Is there a liquidity wave coming?
Today, the United States has officially reached the national debt ceiling.
This may force the Treasury to start using funds from the General Treasury Account (TGA). And this, in turn, can lead to an injection of liquidity into the markets. But it's not that simple.
Here's what's going on and what to expect:
How it all started
On January 21, the United States will reach the national debt ceiling of $36 trillion. This means that the Treasury will no longer be able to raise new debt until a new solution is agreed upon — usually raising or suspending the ceiling.
But this does not mean that default will occur immediately. The Treasury has so-called "emergency measures" that allow it to hold out until lawmakers come to an agreement.
One such measure is the use of funds from a treasury account with the Federal Reserve System (TGA). Currently, there is about $650 billion in this account.
When money is deposited on TGA, it is as if it is "taken out" of the market. But as soon as they start spending them, they come back — that is, there is actually an infusion of liquidity.
In the past, such spending of TGA funds coincided with an increase in the value of assets. For example, the decrease in TGA in 2022/2023 helped to stop the bear market.
Moreover, some believe that such episodes with the debt ceiling and TGA spending have an even greater impact on the market than quantitative easing (QE), because no new debt is issued during this period.
What does it mean now:
1. Debt ceiling discussions tend to drag on.
2. This forces the Treasury to use TGA immediately.
3. This leads to a significant and rapid injection of liquidity.
But there are nuances that need to be considered.:
1. Will the negotiations be prolonged?
The debt ceiling is often used as a pressure tool: one side pulls to the last to achieve its goals.
This time, the situation is different — Republicans control Congress, and conflicts are likely to be within their party. But there is a part of the Republicans that wants to show its tough stance on the growing debt. This can delay the process.
2. What are "emergency measures"?
The use of TGA funds is only one of the measures.
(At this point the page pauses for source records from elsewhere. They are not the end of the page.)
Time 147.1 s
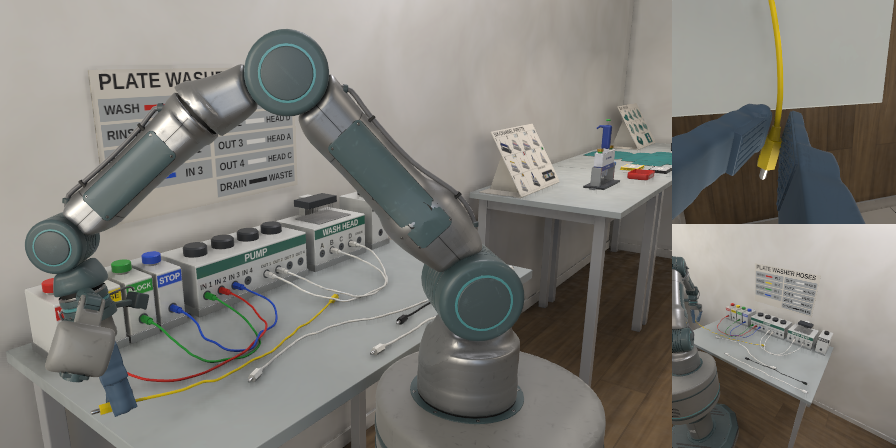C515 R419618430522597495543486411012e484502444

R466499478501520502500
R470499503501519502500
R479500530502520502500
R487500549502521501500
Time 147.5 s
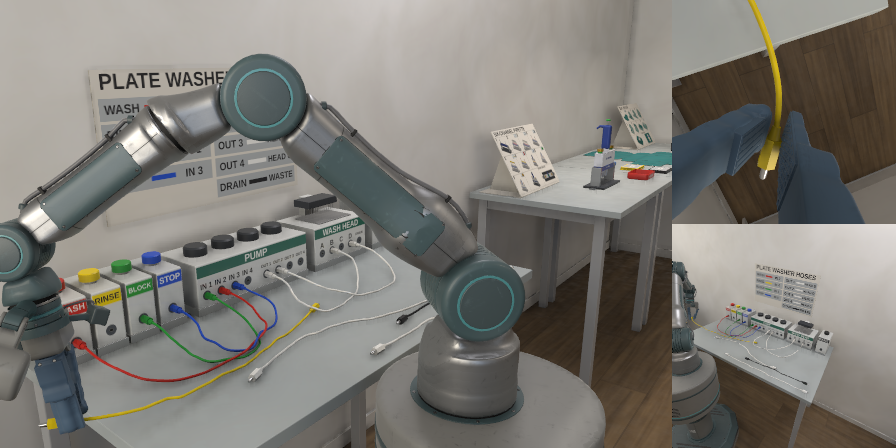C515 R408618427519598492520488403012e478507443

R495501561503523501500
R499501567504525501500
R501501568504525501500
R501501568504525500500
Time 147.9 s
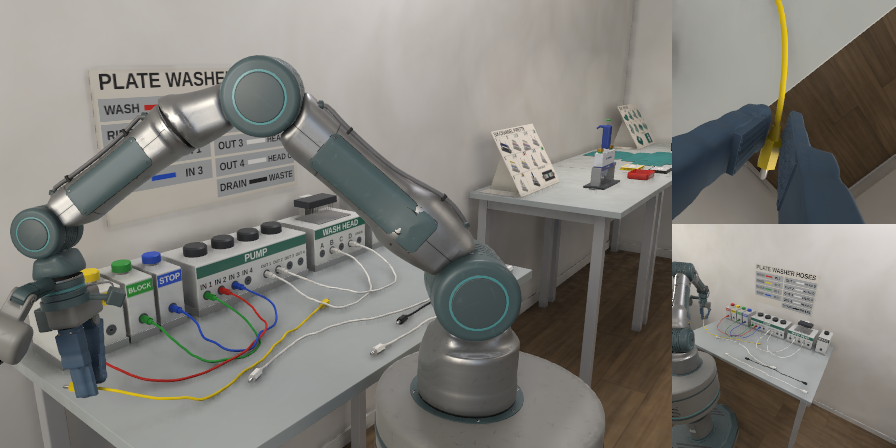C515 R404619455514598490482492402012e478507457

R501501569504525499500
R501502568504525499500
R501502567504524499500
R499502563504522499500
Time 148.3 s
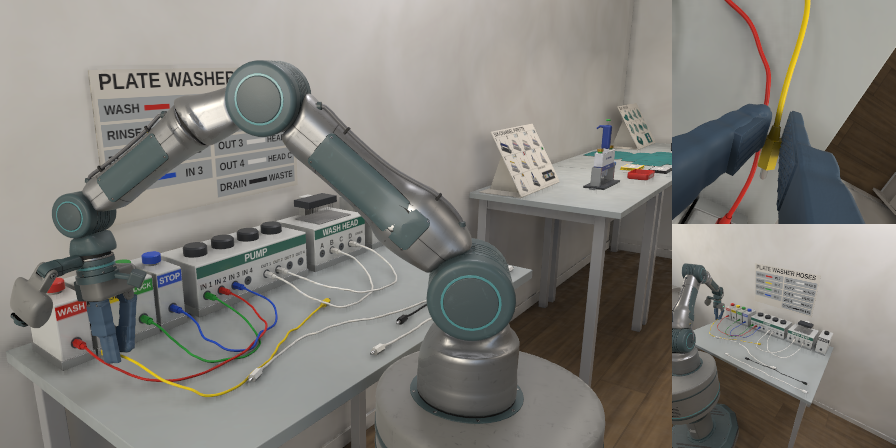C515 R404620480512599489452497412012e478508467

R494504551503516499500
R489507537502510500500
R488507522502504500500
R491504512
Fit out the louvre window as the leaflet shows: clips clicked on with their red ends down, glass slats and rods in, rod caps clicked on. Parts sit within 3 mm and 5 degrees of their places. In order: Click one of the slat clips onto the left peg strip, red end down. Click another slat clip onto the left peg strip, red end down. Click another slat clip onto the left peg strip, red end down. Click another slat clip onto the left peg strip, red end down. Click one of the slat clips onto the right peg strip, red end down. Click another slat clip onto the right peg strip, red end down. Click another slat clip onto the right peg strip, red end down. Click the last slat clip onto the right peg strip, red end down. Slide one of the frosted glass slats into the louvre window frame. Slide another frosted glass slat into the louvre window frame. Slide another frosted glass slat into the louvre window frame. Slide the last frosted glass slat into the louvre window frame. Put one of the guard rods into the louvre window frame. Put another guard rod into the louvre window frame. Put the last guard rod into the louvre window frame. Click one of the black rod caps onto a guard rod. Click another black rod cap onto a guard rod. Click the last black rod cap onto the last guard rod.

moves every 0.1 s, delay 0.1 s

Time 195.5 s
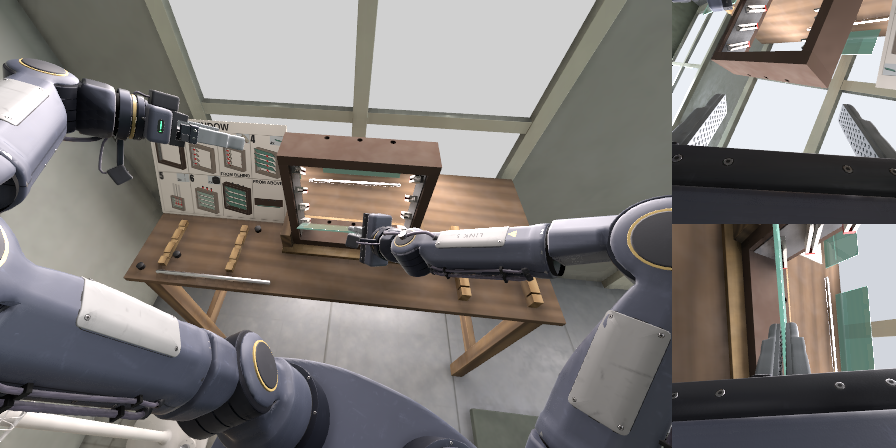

The Treasury may temporarily suspend investments in certain funds, such as the Civil Service pension fund.
If all other measures are used first, TGA spending may be delayed for 1-2 months.
3⃣ The impact on liquidity will be mixed
If TGA starts to be spent, it may be accompanied by a decrease in the issue of Treasury securities (T-bills). This, in turn, may push money markets to increase investments in the reverse REPO operation, which acts as an outflow of liquidity.
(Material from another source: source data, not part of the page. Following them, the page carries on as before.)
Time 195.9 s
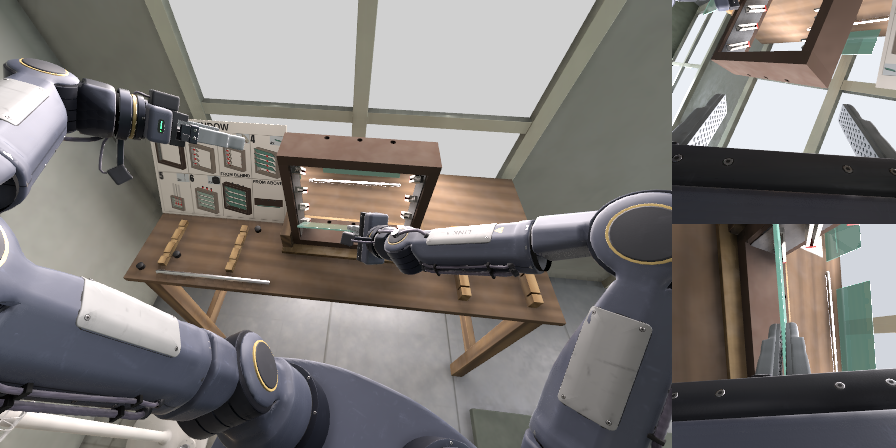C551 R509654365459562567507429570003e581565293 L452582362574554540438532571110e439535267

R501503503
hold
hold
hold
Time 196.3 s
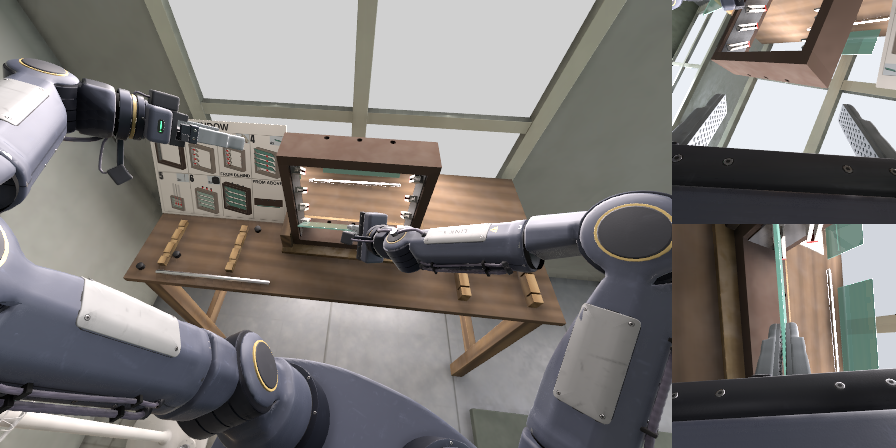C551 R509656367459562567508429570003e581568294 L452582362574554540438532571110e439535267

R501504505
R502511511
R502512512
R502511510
The result will be a push—pull dynamic: an infusion through TGA, but an outflow through REPO.
4⃣ TGA will still have to be replenished
When the debt ceiling is raised, the TGA will need to be restored, which will create the opposite effect — an outflow of liquidity.
🔮 Prediction:
Here's how things can develop.:
1. TGA's balance sheet will grow to $750-800 billion by the end of January due to seasonal factors (liquidity outflow).
2. TGA spending will begin in mid–February - March (liquidity injection).
3. In April, the tax payment season will temporarily stop spending (outflow of liquidity).
4. In the summer, the TGA will be depleted to almost zero when an agreement is finally reached.
This cycle can create serious waves of liquidity in the market.